Tumor ini disebut sistosarkoma filodes, sebuah nama yang diperolehnya lebih dari 150 tahun
yang lalu, yang ditemukan oleh seorang ilmuwan Jerman bernama Johannes Muller pada
tahun 1838. Nama itu jelas salah, karena di dalamnya tidak ditemukan kista (gelembung yang
mengandung cairan) dan juga bukan suatu sarkoma (keganasan).

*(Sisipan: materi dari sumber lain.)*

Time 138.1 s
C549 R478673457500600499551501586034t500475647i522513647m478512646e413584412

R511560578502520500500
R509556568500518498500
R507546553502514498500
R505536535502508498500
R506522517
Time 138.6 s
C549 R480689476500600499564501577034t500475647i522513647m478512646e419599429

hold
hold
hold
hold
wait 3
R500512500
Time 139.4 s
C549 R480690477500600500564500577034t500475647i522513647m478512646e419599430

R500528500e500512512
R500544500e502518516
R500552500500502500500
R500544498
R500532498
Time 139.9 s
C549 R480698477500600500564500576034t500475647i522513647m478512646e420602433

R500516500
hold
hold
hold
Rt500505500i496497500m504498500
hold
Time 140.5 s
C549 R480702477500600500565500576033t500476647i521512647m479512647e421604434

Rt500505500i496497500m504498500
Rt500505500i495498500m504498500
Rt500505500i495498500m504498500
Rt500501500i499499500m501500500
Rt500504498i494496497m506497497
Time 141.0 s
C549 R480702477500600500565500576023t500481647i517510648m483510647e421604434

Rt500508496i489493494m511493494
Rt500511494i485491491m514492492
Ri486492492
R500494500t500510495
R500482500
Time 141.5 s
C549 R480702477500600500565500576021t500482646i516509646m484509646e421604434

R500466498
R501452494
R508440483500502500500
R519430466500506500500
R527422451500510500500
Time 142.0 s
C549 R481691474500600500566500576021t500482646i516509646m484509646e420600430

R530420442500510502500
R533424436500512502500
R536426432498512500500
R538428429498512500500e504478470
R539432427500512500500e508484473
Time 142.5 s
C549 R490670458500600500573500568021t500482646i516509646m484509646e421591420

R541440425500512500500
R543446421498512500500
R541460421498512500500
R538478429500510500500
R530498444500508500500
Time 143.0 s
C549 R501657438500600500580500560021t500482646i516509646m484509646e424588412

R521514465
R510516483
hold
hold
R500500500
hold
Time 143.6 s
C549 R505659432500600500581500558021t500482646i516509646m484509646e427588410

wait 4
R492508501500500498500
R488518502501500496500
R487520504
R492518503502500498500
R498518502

Meskipndemikian, memang
benar bahwa strukturnya berbentuk daun (phyllon = daun). Masalahnya, tumor paydara ini
biasanya tumbuh cepat, terkadang jinak, terkadang di batas antara jinak dan ganas dan
terkadang ganas. Untuk pemeriksaan ini seluruh tumor diperlukan, karena di berbagai tempat
pada bengkak tersebut, dapat terletak berbagai macam jaringan. Jadi, hanya dapat diatasi
dengan membuang seluruh tumor.

2. Gambaran klinik
Tumor ini bentuknya bulat atau lonjong dengan batas yang tegas dan dapat digerakkan
(mobil). Konsistensi tumor filodes ini ada bagian yang kistik dan padat seperti karet, tidak
melekat pada kulit dan oto pectoralis serta permukaan kulit yang tegang dan mengkilat.
3. Etiologi
Tumor ini bias berasal dari fibroadenoma selular yang telah ada dan sekarang telah
mengandung satu atau lebih komponen asal measenkima. Diferensiasi dari fibroadenoma
didasarkan atas lebih besarnya derajat selularitas stroma, pleomorfisme selular, inti
hiperkromatikdan gambaran mitosis dalam jumlah yang bermakna. Protrusio khas massa
polopoid stroma hiperplastik ke dalam kanalikuli yang tertekan menghasilkan penampilan
seperti daun yang menggambarkan istilah filodes.
4. Tata Laksana
Lesi yang menempati sebagian besar payudara terbaik ditata laksan dengan mastektomi total.
Karena kelenjar limfe jarang terlibat, maka tidak perlu dilakukan pengangkatan kelenjar
limfe. Lesi kecil dapat ditata laksana dengan eksisi lokal. Tindakan lebih radikal tidak
dibenarkan, karena neoplasma ini bersifat sebagai sarkoma jaringan lunak ringan ketimbang
suatu karsinoma yang berasal dari kelenjar.

BAB III
PENUTUP

3.1 Kesimpulan
Dari pembahasan diatas dapat disimpulkan bahwa fibroadenoma dan cyctosarcoma phyilodes
merupakan penyakit yang mengenai payudara wanita.